2. The BIA did not err in rejecting Quinteros’s Fifth Amendment due
process claim of ineffective assistance of counsel. First, Quinteros did not comply
with the procedural requirements set out in Matter of Lozada, 19 I. & N. Dec. 637
(BIA 1988). See Lata v. INS, 204 F.3d 1241, 1246 (9th Cir. 2000). Second, even
if we were to excuse non-compliance with the Lozada requirements, Quinteros has
not established that his former counsel’s alleged conflict of interest in representing
Quinteros’s brother in removal proceedings before the same IJ resulted in
2 prejudice.1 In addition, counsel’s failure to obtain certified translations, and lay a
proper foundation, for certain documents did not prejudice Quinteros because,
despite any foundational shortcomings, the IJ nonetheless considered those
documents in his oral decision.
3. The IJ did not violate Quinteros’s due process rights by failing to recuse
himself sua sponte. The record does not demonstrate that the IJ had a “personal
. . . bias stemming from” his knowledge of Quinteros’s brother’s removal
proceedings, over which the IJ also presided. Vargas-Hernandez v. Gonzales, 497
F.3d 919, 925 (9th Cir. 2007) (quoting Matter of Exame, 18 I. & N. Dec. 303, 306
(BIA 1982)). To the contrary, the IJ expressly stated that he did not know whether
he could remember Quinteros’s brother’s case, and that he was not “making . . .
any connections” or “prejudging anything.”
4. We lack jurisdiction to review Quinteros’s remaining claims. First,
Quinteros argues that the IJ violated his due process rights by failing to consider all
of the evidence in the record. Because the BIA could have corrected any such
1 We do not need to decide whether, in the context of a Fifth Amendment due process challenge, prejudice is presumed where an actual and concurrent conflict of interest exists. Cf. Cuyler v. Sullivan, 446 U.S. 335, 349–50 (1980) (Sixth Amendment context). We conclude that an “actual” conflict is not at issue here because Quinteros has not demonstrated that his former counsel’s alleged conflict of interest “adversely affect[ed] [his] performance.” Rowland v. Chappell, 876 F.3d 1174, 1191 (9th Cir. 2017) (quoting Mickens v. Taylor, 535 U.S. 162, 171 (2002)).
3 procedural error by remanding for the IJ to consider all of the evidence, Quinteros
was required to raise this claim before the BIA in the first instance. See Sola v.

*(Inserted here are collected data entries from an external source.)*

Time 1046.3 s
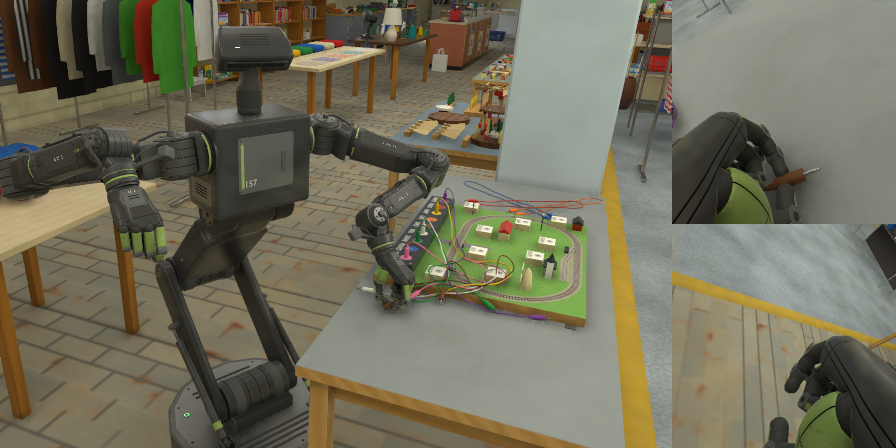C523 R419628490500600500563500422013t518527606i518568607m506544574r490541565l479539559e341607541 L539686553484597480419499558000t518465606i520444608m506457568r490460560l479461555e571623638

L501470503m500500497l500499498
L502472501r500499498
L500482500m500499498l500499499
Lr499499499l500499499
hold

Holder, 720 F.3d 1134, 1135–36 (9th Cir. 2013) (per curiam). By failing to do so,
Quinteros did not exhaust administrative remedies and thus we lack jurisdiction to
consider this claim. See 8 U.S.C. § 1252(d)(1); Barron v. Ashcroft, 358 F.3d 674,
677 (9th Cir. 2004). Second, Quinteros also failed to exhaust administrative
remedies as to his claim for relief under the Convention Against Torture (“CAT”).
The BIA properly declined to consider that claim on the ground that Quinteros
expressly waived it before the IJ. Finally, we lack jurisdiction to review the IJ’s
discretionary denial of Quinteros’s application for voluntary departure. See 8
U.S.C. § 1252(a)(2)(B)(i); Gil v. Holder, 651 F.3d 1000, 1006 (9th Cir. 2011),
overruled on other grounds by Moncrieffe v. Holder, 569 U.S. 184 (2013).
PETITION DENIED IN PART; DISMISSED IN PART.